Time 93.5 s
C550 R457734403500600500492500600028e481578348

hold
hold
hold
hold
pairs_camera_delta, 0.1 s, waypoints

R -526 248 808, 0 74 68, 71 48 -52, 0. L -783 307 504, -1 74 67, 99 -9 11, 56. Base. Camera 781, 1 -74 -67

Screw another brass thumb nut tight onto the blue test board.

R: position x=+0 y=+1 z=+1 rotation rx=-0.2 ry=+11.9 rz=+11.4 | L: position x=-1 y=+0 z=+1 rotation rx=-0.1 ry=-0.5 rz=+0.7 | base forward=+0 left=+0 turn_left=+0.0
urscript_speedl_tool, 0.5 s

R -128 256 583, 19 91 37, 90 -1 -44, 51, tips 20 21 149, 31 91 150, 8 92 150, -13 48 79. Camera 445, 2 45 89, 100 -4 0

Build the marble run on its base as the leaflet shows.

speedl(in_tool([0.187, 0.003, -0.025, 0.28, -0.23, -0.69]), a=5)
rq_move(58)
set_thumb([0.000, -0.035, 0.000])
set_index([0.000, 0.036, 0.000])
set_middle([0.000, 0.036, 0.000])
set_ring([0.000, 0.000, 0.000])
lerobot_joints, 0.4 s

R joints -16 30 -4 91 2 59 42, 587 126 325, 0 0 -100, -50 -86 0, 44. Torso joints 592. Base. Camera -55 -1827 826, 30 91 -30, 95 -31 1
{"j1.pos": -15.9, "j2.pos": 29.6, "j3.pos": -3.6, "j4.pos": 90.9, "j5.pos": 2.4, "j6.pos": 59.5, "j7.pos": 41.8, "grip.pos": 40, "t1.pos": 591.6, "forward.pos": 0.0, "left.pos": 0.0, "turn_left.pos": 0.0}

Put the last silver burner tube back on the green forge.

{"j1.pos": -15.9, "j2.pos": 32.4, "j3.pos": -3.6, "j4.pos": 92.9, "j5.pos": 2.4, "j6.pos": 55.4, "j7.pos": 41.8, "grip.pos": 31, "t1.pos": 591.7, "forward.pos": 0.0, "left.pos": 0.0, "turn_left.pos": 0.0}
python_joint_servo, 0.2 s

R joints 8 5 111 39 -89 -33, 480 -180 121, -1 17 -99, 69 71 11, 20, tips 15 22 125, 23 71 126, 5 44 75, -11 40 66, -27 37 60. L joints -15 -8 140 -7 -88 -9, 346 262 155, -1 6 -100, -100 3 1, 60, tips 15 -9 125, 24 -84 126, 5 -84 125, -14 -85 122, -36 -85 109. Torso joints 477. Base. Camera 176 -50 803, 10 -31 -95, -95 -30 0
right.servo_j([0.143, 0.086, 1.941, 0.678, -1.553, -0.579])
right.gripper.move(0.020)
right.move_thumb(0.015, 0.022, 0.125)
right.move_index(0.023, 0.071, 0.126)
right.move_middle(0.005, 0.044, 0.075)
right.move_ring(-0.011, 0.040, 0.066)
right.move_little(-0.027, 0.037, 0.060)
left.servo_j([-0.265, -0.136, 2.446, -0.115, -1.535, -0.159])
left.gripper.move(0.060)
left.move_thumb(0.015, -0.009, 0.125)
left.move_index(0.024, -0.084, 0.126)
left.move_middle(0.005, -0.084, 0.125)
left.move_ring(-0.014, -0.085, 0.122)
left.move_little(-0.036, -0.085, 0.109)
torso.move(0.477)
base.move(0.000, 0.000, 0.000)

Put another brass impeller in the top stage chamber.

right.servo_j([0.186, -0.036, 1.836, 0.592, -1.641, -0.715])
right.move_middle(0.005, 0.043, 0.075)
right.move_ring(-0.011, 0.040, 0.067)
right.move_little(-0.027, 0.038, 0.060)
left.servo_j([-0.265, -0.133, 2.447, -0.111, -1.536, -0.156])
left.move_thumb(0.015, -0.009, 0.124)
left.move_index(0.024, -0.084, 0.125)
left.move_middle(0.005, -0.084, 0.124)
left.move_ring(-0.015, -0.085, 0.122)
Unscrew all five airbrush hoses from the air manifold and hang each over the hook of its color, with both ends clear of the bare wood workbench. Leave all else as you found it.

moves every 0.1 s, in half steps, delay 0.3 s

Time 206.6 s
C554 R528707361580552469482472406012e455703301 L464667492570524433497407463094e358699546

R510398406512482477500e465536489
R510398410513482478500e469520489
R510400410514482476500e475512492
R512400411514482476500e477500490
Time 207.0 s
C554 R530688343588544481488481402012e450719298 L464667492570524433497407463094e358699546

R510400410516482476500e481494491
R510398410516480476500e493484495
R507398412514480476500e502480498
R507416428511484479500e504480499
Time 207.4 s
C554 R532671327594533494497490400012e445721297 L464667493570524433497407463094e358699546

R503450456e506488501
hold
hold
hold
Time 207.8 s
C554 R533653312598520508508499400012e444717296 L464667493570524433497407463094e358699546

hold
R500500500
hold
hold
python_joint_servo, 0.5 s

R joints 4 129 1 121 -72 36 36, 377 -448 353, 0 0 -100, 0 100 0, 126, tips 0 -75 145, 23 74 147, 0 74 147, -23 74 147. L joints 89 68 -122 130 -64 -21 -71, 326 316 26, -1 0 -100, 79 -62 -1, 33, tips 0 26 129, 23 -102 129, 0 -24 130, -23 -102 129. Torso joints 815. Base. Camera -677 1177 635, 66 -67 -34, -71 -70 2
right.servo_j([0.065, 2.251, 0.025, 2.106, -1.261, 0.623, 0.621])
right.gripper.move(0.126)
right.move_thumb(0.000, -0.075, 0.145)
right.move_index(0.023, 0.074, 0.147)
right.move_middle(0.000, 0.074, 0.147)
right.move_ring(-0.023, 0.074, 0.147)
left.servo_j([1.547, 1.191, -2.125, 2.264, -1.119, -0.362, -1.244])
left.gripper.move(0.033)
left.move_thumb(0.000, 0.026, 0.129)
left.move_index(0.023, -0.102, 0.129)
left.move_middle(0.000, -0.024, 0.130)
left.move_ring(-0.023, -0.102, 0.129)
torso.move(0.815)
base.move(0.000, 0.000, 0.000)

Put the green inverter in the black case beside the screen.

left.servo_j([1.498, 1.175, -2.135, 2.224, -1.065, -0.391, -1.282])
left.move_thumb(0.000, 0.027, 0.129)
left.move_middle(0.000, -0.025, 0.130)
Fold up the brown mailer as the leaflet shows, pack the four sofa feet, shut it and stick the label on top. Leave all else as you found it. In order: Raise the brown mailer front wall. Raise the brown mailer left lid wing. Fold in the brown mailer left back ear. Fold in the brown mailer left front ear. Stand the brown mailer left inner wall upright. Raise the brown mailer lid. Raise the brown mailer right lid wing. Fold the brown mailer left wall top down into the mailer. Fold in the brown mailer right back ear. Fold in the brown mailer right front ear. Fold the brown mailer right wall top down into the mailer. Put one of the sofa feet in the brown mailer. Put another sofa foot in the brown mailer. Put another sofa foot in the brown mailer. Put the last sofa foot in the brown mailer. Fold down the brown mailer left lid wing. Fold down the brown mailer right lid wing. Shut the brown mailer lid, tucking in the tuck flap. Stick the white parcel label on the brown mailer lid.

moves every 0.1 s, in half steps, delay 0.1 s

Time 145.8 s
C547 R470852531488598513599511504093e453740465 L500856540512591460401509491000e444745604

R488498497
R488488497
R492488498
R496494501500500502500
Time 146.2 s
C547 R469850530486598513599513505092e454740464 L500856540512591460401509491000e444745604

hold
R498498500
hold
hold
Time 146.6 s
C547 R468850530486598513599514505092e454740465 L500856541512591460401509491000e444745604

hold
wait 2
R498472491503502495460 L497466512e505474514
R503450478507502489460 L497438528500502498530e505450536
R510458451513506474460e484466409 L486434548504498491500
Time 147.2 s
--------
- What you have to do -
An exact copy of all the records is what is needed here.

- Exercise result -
Time 93.5 s
C550 R457734403500600500492500600028e481578348

hold
hold
hold
hold
pairs_camera_delta, 0.1 s, waypoints

R -526 248 808, 0 74 68, 71 48 -52, 0. L -783 307 504, -1 74 67, 99 -9 11, 56. Base. Camera 781, 1 -74 -67

Screw another brass thumb nut tight onto the blue test board.

R: position x=+0 y=+1 z=+1 rotation rx=-0.2 ry=+11.9 rz=+11.4 | L: position x=-1 y=+0 z=+1 rotation rx=-0.1 ry=-0.5 rz=+0.7 | base forward=+0 left=+0 turn_left=+0.0
urscript_speedl_tool, 0.5 s

R -128 256 583, 19 91 37, 90 -1 -44, 51, tips 20 21 149, 31 91 150, 8 92 150, -13 48 79. Camera 445, 2 45 89, 100 -4 0

Build the marble run on its base as the leaflet shows.

speedl(in_tool([0.187, 0.003, -0.025, 0.28, -0.23, -0.69]), a=5)
rq_move(58)
set_thumb([0.000, -0.035, 0.000])
set_index([0.000, 0.036, 0.000])
set_middle([0.000, 0.036, 0.000])
set_ring([0.000, 0.000, 0.000])
lerobot_joints, 0.4 s

R joints -16 30 -4 91 2 59 42, 587 126 325, 0 0 -100, -50 -86 0, 44. Torso joints 592. Base. Camera -55 -1827 826, 30 91 -30, 95 -31 1
{"j1.pos": -15.9, "j2.pos": 29.6, "j3.pos": -3.6, "j4.pos": 90.9, "j5.pos": 2.4, "j6.pos": 59.5, "j7.pos": 41.8, "grip.pos": 40, "t1.pos": 591.6, "forward.pos": 0.0, "left.pos": 0.0, "turn_left.pos": 0.0}

Put the last silver burner tube back on the green forge.

{"j1.pos": -15.9, "j2.pos": 32.4, "j3.pos": -3.6, "j4.pos": 92.9, "j5.pos": 2.4, "j6.pos": 55.4, "j7.pos": 41.8, "grip.pos": 31, "t1.pos": 591.7, "forward.pos": 0.0, "left.pos": 0.0, "turn_left.pos": 0.0}
python_joint_servo, 0.2 s

R joints 8 5 111 39 -89 -33, 480 -180 121, -1 17 -99, 69 71 11, 20, tips 15 22 125, 23 71 126, 5 44 75, -11 40 66, -27 37 60. L joints -15 -8 140 -7 -88 -9, 346 262 155, -1 6 -100, -100 3 1, 60, tips 15 -9 125, 24 -84 126, 5 -84 125, -14 -85 122, -36 -85 109. Torso joints 477. Base. Camera 176 -50 803, 10 -31 -95, -95 -30 0
right.servo_j([0.143, 0.086, 1.941, 0.678, -1.553, -0.579])
right.gripper.move(0.020)
right.move_thumb(0.015, 0.022, 0.125)
right.move_index(0.023, 0.071, 0.126)
right.move_middle(0.005, 0.044, 0.075)
right.move_ring(-0.011, 0.040, 0.066)
right.move_little(-0.027, 0.037, 0.060)
left.servo_j([-0.265, -0.136, 2.446, -0.115, -1.535, -0.159])
left.gripper.move(0.060)
left.move_thumb(0.015, -0.009, 0.125)
left.move_index(0.024, -0.084, 0.126)
left.move_middle(0.005, -0.084, 0.125)
left.move_ring(-0.014, -0.085, 0.122)
left.move_little(-0.036, -0.085, 0.109)
torso.move(0.477)
base.move(0.000, 0.000, 0.000)

Put another brass impeller in the top stage chamber.

right.servo_j([0.186, -0.036, 1.836, 0.592, -1.641, -0.715])
right.move_middle(0.005, 0.043, 0.075)
right.move_ring(-0.011, 0.040, 0.067)
right.move_little(-0.027, 0.038, 0.060)
left.servo_j([-0.265, -0.133, 2.447, -0.111, -1.536, -0.156])
left.move_thumb(0.015, -0.009, 0.124)
left.move_index(0.024, -0.084, 0.125)
left.move_middle(0.005, -0.084, 0.124)
left.move_ring(-0.015, -0.085, 0.122)
Unscrew all five airbrush hoses from the air manifold and hang each over the hook of its color, with both ends clear of the bare wood workbench. Leave all else as you found it.

moves every 0.1 s, in half steps, delay 0.3 s

Time 206.6 s
C554 R528707361580552469482472406012e455703301 L464667492570524433497407463094e358699546

R510398406512482477500e465536489
R510398410513482478500e469520489
R510400410514482476500e475512492
R512400411514482476500e477500490
Time 207.0 s
C554 R530688343588544481488481402012e450719298 L464667492570524433497407463094e358699546

R510400410516482476500e481494491
R510398410516480476500e493484495
R507398412514480476500e502480498
R507416428511484479500e504480499
Time 207.4 s
C554 R532671327594533494497490400012e445721297 L464667493570524433497407463094e358699546

R503450456e506488501
hold
hold
hold
Time 207.8 s
C554 R533653312598520508508499400012e444717296 L464667493570524433497407463094e358699546

hold
R500500500
hold
hold
python_joint_servo, 0.5 s

R joints 4 129 1 121 -72 36 36, 377 -448 353, 0 0 -100, 0 100 0, 126, tips 0 -75 145, 23 74 147, 0 74 147, -23 74 147. L joints 89 68 -122 130 -64 -21 -71, 326 316 26, -1 0 -100, 79 -62 -1, 33, tips 0 26 129, 23 -102 129, 0 -24 130, -23 -102 129. Torso joints 815. Base. Camera -677 1177 635, 66 -67 -34, -71 -70 2
right.servo_j([0.065, 2.251, 0.025, 2.106, -1.261, 0.623, 0.621])
right.gripper.move(0.126)
right.move_thumb(0.000, -0.075, 0.145)
right.move_index(0.023, 0.074, 0.147)
right.move_middle(0.000, 0.074, 0.147)
right.move_ring(-0.023, 0.074, 0.147)
left.servo_j([1.547, 1.191, -2.125, 2.264, -1.119, -0.362, -1.244])
left.gripper.move(0.033)
left.move_thumb(0.000, 0.026, 0.129)
left.move_index(0.023, -0.102, 0.129)
left.move_middle(0.000, -0.024, 0.130)
left.move_ring(-0.023, -0.102, 0.129)
torso.move(0.815)
base.move(0.000, 0.000, 0.000)

Put the green inverter in the black case beside the screen.

left.servo_j([1.498, 1.175, -2.135, 2.224, -1.065, -0.391, -1.282])
left.move_thumb(0.000, 0.027, 0.129)
left.move_middle(0.000, -0.025, 0.130)
Fold up the brown mailer as the leaflet shows, pack the four sofa feet, shut it and stick the label on top. Leave all else as you found it. In order: Raise the brown mailer front wall. Raise the brown mailer left lid wing. Fold in the brown mailer left back ear. Fold in the brown mailer left front ear. Stand the brown mailer left inner wall upright. Raise the brown mailer lid. Raise the brown mailer right lid wing. Fold the brown mailer left wall top down into the mailer. Fold in the brown mailer right back ear. Fold in the brown mailer right front ear. Fold the brown mailer right wall top down into the mailer. Put one of the sofa feet in the brown mailer. Put another sofa foot in the brown mailer. Put another sofa foot in the brown mailer. Put the last sofa foot in the brown mailer. Fold down the brown mailer left lid wing. Fold down the brown mailer right lid wing. Shut the brown mailer lid, tucking in the tuck flap. Stick the white parcel label on the brown mailer lid.

moves every 0.1 s, in half steps, delay 0.1 s

Time 145.8 s
C547 R470852531488598513599511504093e453740465 L500856540512591460401509491000e444745604

R488498497
R488488497
R492488498
R496494501500500502500
Time 146.2 s
C547 R469850530486598513599513505092e454740464 L500856540512591460401509491000e444745604

hold
R498498500
hold
hold
Time 146.6 s
C547 R468850530486598513599514505092e454740465 L500856541512591460401509491000e444745604

hold
wait 2
R498472491503502495460 L497466512e505474514
R503450478507502489460 L497438528500502498530e505450536
R510458451513506474460e484466409 L486434548504498491500
Time 147.2 s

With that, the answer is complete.